Осталось не густо, но в полном ассортименте.
— Мы ещё елочки посадим, — гладил я по голове всхлипывающую девочку. — Тебе ведь нравятся ёлочки?
— Нравятся… — пробормотала Верка, и снова ударилась в слёзы.
Нет, здесь из меня плохой психолог. Рыдающее чудо я передал Олесе и Немо, а сам растворился… Пошёл оценивать ущерб, и думать, что теперь делать.
***
А что остаётся делать? Уповать на чудо, и молить бога, чтобы не послал не вовремя дождей, или ещё хуже, заморозков.

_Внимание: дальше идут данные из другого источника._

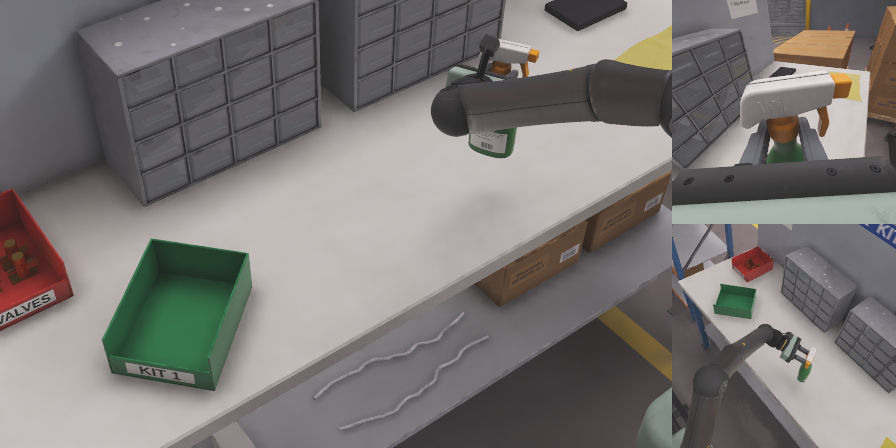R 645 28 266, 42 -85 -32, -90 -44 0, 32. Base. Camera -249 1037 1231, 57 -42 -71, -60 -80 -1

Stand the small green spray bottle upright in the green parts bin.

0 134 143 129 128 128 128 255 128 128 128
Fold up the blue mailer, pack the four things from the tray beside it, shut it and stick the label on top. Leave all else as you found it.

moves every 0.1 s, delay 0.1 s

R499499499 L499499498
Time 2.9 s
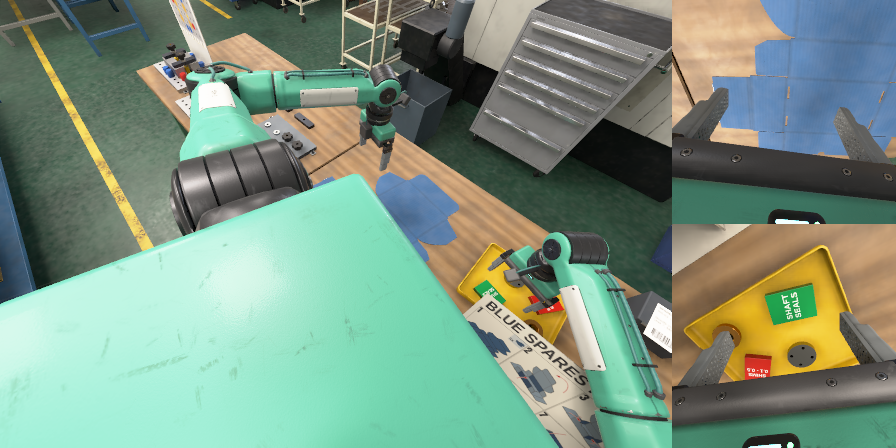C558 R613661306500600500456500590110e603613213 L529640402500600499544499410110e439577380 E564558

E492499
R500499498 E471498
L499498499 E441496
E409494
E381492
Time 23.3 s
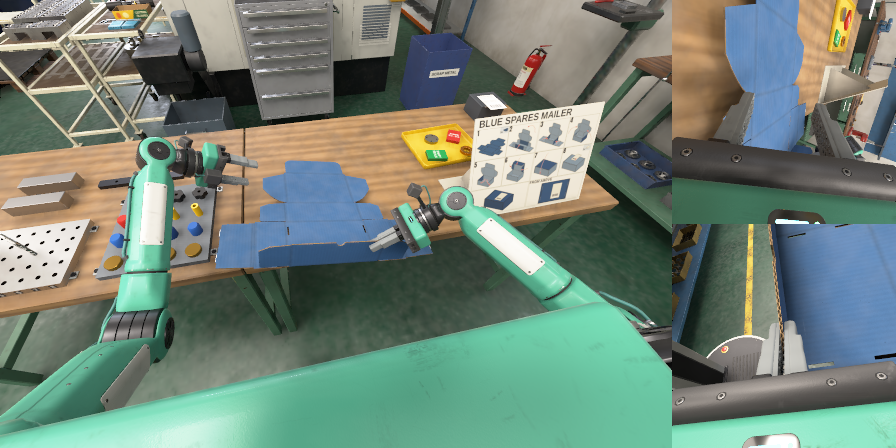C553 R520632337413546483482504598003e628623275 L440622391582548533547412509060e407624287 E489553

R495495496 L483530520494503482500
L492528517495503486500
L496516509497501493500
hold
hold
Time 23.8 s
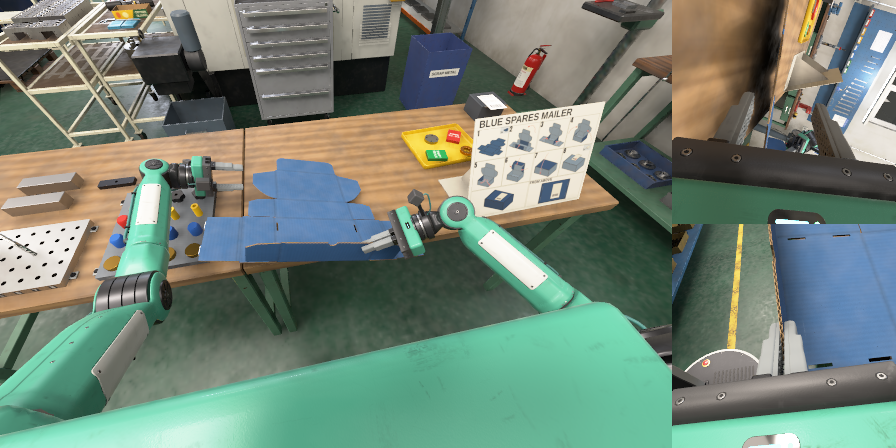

К зимовке, мы не готовы. Дома недостроенные, тёплой одежды нет, большинство население Аурума, до сих пор ходит в травяных юбках. На женщинах это смотрится сексуально, но всё же…. Несколько шкурок, добытые перед вторым пришествием коров, пойдут детворе, и на всех не хватит.
Колючая ива превратилась в бронесплав, и её хрен отпилишь. Трудности с отоплением хижин не за горами.
Но это всё мелочи, на фоне однообразного рыбного меню. Диарея, между прочим, штука противная, а если ей страдают более сорока человек одновременно.
Кто ж знал, что полведра, выкопанные женщинами в первый день своего пребывания в Ауруме, обыкновенная приправа или витаминная добавка. И добавлять её надо, по половине корешка, на весь Аурум. Я-то хотел как лучше! Чтобы уха приготовленная Евой, была сытнее, а не одной водой с кусками рыбы. Добавив четверть ведра этой гадости, в общий котёл, я заложил такую мину…. Наверное, только этим и жив Аурум, что огонь с северной, наветренной, стороны, не прошёл. Если бы Ева, не пропустила мимо ушей моё предложение начинать строительство, с общественных сортиров, то Ауруму пришлось бы туго.